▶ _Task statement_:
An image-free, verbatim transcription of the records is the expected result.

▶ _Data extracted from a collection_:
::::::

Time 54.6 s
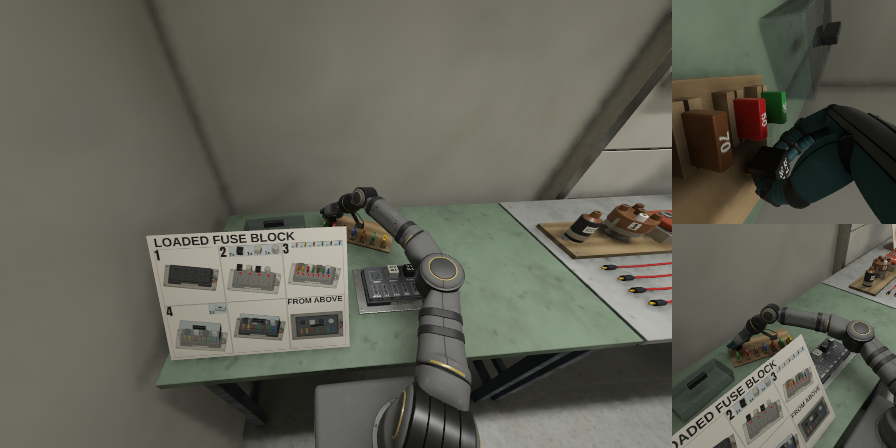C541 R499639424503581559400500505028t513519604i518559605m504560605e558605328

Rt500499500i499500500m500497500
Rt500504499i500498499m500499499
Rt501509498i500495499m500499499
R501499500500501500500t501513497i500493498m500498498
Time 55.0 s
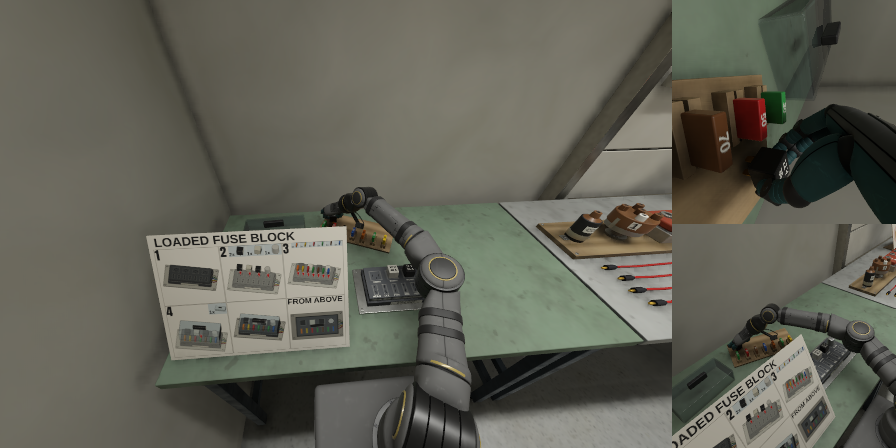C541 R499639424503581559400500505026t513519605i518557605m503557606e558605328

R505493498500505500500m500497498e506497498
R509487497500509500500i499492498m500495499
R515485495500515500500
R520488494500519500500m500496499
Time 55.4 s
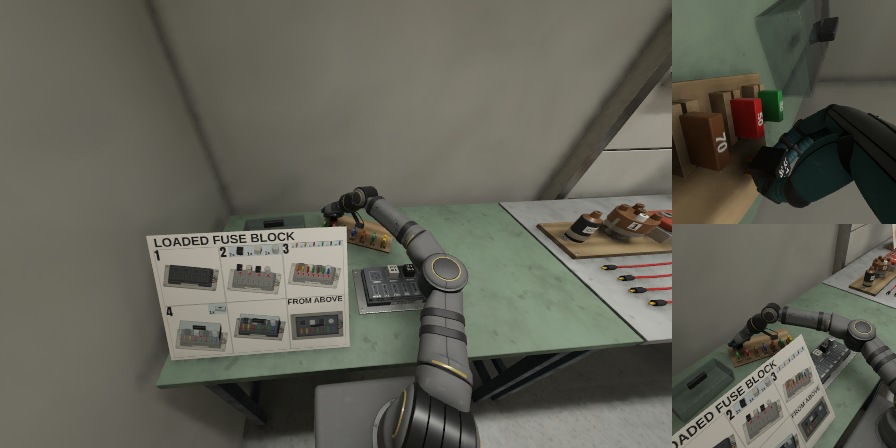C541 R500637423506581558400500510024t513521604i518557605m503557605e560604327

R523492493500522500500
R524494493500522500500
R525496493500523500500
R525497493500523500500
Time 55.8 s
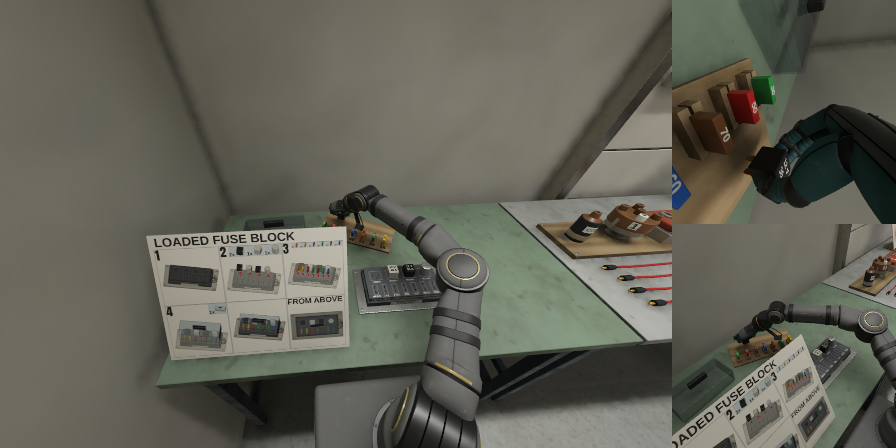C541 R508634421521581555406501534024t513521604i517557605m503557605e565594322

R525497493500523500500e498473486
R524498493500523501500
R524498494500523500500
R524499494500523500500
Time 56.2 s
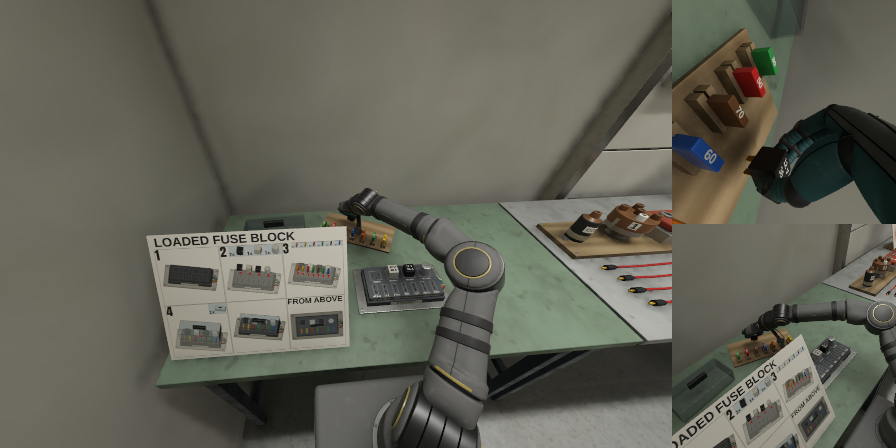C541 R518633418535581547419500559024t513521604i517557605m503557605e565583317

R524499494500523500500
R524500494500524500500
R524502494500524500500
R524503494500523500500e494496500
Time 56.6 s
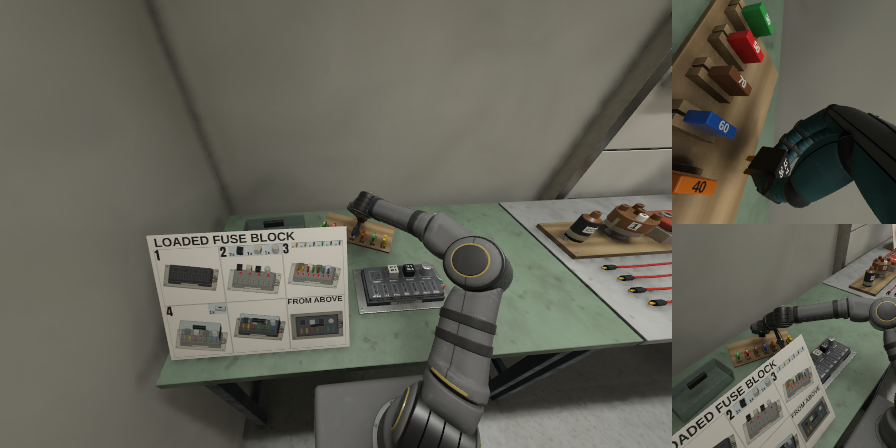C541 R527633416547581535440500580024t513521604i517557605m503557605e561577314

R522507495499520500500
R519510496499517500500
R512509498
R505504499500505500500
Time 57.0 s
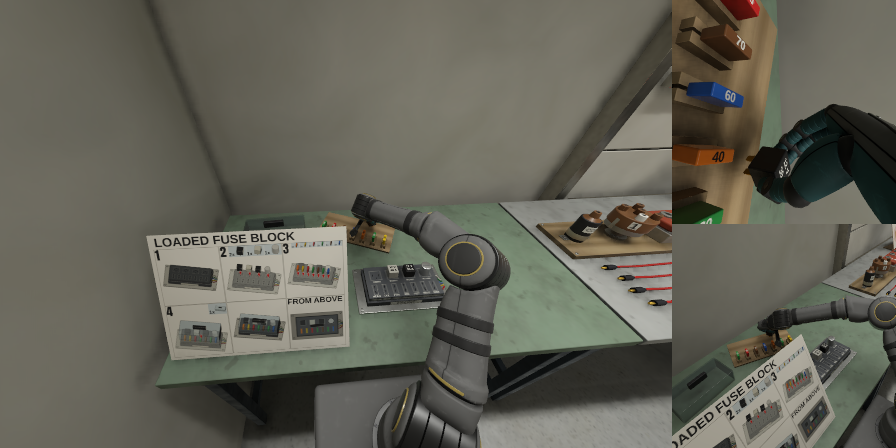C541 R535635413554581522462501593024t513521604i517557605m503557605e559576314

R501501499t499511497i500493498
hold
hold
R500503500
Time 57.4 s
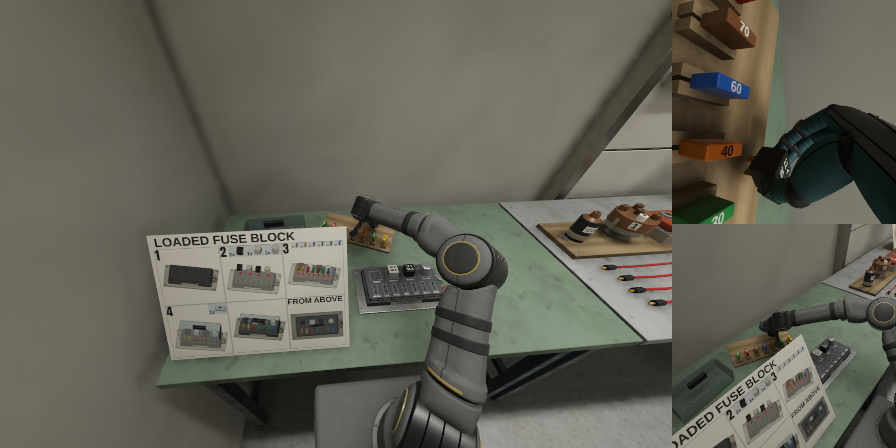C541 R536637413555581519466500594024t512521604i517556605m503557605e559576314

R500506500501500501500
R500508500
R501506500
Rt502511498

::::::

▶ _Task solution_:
Time 54.6 s
C541 R499639424503581559400500505028t513519604i518559605m504560605e558605328

Rt500499500i499500500m500497500
Rt500504499i500498499m500499499
Rt501509498i500495499m500499499
R501499500500501500500t501513497i500493498m500498498
Time 55.0 s
C541 R499639424503581559400500505026t513519605i518557605m503557606e558605328

R505493498500505500500m500497498e506497498
R509487497500509500500i499492498m500495499
R515485495500515500500
R520488494500519500500m500496499
Time 55.4 s
C541 R500637423506581558400500510024t513521604i518557605m503557605e560604327

R523492493500522500500
R524494493500522500500
R525496493500523500500
R525497493500523500500
Time 55.8 s
C541 R508634421521581555406501534024t513521604i517557605m503557605e565594322

R525497493500523500500e498473486
R524498493500523501500
R524498494500523500500
R524499494500523500500
Time 56.2 s
C541 R518633418535581547419500559024t513521604i517557605m503557605e565583317

R524499494500523500500
R524500494500524500500
R524502494500524500500
R524503494500523500500e494496500
Time 56.6 s
C541 R527633416547581535440500580024t513521604i517557605m503557605e561577314

R522507495499520500500
R519510496499517500500
R512509498
R505504499500505500500
Time 57.0 s
C541 R535635413554581522462501593024t513521604i517557605m503557605e559576314

R501501499t499511497i500493498
hold
hold
R500503500
Time 57.4 s
C541 R536637413555581519466500594024t512521604i517556605m503557605e559576314

R500506500501500501500
R500508500
R501506500
Rt502511498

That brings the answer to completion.